Dr. Summers was the first to bring up in our working group meeting the idea of modifying the true-false format. She suggested changing the prompt. What initially read “Based on this information and your knowledge of biology, evaluate each statement as true or false,” became “Based on this information and your knowledge of biology, evaluate each statement as likely or unlikely to be true.” I was instantly sold. I thought back to the student who had spent so much extra time trying to search her brain for the exceptions to the general rules. Surely, this was going to help!
It did. For starters, the discipline experts we were consulting were much more inclined to agree the answers were scientifically accurate. And for good reason! We science experts do not often work in the absolutes of “true” and “false”. In fact, I’m pretty sure a whole field of math was created for exactly this reason. I also saw a difference in how students responded to the new language. In my interviews, I noticed students took considerably less time on the assessment and I never again heard a student stop to try to remember all the exceptions they might know. Better yet, I started hearing language that reflected students were applying knowledge rather than trying to remember facts. For example, in the previous true-false format, I often heard “Oh, I just learned this,” and then I would watch the student close their eyes and agonize trying to remember a piece of information, when all the information they needed to answer the question was right in front of them. With the new “likely or unlikely to be true” format, I was hearing more “well that’s generally true, so I think it would work here too.” It appeared that students had shifted to a more conceptual rather than factual mindset.

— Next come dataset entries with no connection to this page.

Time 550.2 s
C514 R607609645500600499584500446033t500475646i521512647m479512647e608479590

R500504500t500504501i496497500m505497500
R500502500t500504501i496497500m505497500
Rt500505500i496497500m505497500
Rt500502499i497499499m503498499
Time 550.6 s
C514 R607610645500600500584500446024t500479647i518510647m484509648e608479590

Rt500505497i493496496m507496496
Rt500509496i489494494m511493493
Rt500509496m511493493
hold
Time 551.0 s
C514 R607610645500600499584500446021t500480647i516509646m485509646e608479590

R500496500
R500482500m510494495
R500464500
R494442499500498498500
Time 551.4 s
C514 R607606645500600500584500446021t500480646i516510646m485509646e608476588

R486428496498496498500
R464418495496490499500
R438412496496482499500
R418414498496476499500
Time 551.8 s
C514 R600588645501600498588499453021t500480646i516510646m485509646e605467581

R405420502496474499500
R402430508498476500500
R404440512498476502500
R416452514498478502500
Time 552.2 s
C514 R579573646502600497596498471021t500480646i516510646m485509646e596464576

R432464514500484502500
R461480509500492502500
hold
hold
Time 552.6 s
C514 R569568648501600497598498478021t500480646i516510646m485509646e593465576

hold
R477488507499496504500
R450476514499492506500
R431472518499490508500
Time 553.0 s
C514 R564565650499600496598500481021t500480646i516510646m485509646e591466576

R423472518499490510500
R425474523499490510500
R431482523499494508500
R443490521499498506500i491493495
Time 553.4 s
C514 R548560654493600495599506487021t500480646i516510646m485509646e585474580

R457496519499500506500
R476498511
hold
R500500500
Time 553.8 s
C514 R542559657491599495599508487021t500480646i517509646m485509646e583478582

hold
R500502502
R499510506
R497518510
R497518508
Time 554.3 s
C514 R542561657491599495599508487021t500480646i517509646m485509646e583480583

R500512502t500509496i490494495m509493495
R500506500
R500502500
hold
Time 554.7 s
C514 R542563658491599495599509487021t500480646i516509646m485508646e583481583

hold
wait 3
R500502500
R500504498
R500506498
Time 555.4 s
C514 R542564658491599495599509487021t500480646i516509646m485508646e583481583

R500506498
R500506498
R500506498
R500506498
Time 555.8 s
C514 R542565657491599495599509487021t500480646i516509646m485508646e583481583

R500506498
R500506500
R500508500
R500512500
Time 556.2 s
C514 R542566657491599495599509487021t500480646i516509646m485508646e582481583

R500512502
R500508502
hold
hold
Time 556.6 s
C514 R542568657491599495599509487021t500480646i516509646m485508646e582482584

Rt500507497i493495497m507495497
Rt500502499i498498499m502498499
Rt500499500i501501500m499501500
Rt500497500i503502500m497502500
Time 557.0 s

But what really convinced me that we were on to something worthwhile was the awareness of some students of what they were truly being asked to do. “Wait, so basically what you want me to do is hypothesize whether this would be true [in this new scenario] based on what I already know?” YES!!! (I do my inner happy dance every time.)
We educators hear the message from a million places that we should teach science as we do science. I maintain that this should count towards how we assess science knowledge and skills too, asking students to apply their knowledge in new contexts where there is no known answer. But when science explores the unknown, how do you ask about the unknown and still have a right answer to grade? (Easily, on a scantron, that is.) As scientists, we use our knowledge to make predictions all the time, not thinking that our hypotheses will absolutely be true, but that they are the mostly likely outcome given what we already know. Why not show our students how much we value that skill by asking them to do the same?
1 Answer: Likely to be true.
2 More information about the Phys-MAPS and all of the Bio-MAPS programmatic assessments can be found on: http://cperl.lassp.cornell.edu/bio-maps
3 The Bio-MAPS working group includes: Drs. Michelle Smith, Jennifer Knight, Alison Crowe, Sara Brownell, Brian Couch, Mindi Summers, Scott Freeman, Christian Wright and myself.
4 Couch, B. A., Hubbard, J. K., and Brassil, C. E. (2018). Multiple–true–false questions reveal the limits of the multiple–choice format for detecting students with incomplete understandings. BioScience 68, 455–463.
5 Hubbard, J. K., Potts, M. A., and Couch, B. A. (2017). How question types reveal student thinking: An experimental comparison of multiple-true-false and free-response formats. CBE Life Sci. Educ.